Rule/Regulation Violated:
B. A manager of an assisted living facility authorized to provide directed care services shall not accept or retain a resident who, except as provided in R9-10-814(B)(2):
1. Is confined to a bed or chair because of an inability to ambulate even with assistance; or
Evidence/Findings:
Based on observation, record review, and interview, for one resident reviewed, who was unable to walk and receiving directed care services, the manager failed to ensure the resident's primary care provider (PCP) or other medical practitioner (MP) examined the resident at the onset of the condition and at least every six months throughout the duration of the resident's condition, reviewed the facility's scope of services, and signed and dated a determination stating the resident's needs were being met by the facility. The deficient practice posed a health risk to a resident if a resident's condition was not reviewed by a PCP or MP, to approve a resident's stay at the facility.

Findings include:

1. In observation, the surveyor observed R2 in a wheelchair during the inspection.

2. During an interview, E2 reported R2 was unable to walk, even with assistance, and was observed by E2 to be confined to a bed or chair, when E2 started employment in April 2023.

3. In record review, R2's medical record did not include a signed and dated determination stating the resident's needs could be met by the facility.
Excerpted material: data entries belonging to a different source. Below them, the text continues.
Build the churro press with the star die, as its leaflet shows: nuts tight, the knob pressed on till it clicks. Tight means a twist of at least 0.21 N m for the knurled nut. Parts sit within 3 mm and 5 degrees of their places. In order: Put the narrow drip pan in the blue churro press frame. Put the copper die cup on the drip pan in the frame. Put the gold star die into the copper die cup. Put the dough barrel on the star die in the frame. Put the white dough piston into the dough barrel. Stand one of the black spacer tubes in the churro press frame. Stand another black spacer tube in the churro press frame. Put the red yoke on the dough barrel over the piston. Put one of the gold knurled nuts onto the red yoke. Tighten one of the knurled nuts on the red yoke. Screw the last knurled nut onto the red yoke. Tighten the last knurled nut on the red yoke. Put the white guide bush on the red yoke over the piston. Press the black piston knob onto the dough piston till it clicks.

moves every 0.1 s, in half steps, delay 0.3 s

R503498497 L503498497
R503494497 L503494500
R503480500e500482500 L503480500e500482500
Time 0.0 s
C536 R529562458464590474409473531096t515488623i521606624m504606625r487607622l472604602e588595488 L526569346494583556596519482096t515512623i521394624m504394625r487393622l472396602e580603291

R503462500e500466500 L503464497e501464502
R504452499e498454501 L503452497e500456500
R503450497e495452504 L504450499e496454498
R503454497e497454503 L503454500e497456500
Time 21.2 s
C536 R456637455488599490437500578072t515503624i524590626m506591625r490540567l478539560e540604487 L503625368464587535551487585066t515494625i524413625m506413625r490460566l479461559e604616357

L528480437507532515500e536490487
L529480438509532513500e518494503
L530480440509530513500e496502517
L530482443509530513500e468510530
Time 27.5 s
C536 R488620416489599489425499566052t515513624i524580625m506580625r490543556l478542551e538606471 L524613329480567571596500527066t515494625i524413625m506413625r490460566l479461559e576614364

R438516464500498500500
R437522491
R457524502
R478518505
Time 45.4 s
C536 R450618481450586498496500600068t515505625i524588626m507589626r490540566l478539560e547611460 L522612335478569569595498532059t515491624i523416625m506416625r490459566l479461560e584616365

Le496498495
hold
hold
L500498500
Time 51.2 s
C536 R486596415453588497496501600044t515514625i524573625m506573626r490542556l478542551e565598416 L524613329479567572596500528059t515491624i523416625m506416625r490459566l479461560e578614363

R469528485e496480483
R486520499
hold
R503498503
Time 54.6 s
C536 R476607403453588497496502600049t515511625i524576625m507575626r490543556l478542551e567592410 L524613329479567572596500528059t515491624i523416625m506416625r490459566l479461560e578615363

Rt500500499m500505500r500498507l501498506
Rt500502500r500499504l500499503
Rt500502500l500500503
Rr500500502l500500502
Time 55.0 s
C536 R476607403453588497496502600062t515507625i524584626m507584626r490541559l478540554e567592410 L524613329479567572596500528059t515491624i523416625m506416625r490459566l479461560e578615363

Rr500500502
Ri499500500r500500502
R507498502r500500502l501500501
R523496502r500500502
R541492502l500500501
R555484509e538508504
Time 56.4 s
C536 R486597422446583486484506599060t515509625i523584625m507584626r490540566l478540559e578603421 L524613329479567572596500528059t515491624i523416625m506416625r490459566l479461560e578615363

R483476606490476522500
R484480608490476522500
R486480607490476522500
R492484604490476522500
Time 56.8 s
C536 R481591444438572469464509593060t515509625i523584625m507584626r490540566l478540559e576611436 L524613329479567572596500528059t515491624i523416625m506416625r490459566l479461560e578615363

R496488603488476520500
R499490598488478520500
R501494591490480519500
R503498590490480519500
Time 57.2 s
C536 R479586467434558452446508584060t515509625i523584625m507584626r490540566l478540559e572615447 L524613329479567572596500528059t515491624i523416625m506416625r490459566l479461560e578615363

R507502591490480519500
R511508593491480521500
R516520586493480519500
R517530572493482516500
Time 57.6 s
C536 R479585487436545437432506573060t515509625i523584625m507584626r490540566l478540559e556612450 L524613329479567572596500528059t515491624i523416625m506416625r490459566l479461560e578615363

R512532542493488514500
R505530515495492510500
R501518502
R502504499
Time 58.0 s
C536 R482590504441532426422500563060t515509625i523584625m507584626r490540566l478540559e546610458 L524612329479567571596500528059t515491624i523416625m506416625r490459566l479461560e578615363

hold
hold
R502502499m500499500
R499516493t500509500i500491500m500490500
Based on R2's acceptance date, this documentation was required to be completed.

4. During an interview, the findings were reviewed with E1 and E2, who acknowledged R2's record did not include a signed and dated determination stating the resident's needs could be met by the facility.

INSP-0103352

Complete
Date: 5/5/2023
Type: Compliance (Initial)
Worksheet: Assisted Living Center
SOD Sent: 2023-05-05

Summary:

No deficiencies were found during the off-site initial inspection for a change of ownership conducted on May 5, 2023.

✓ No deficiencies cited during this inspection.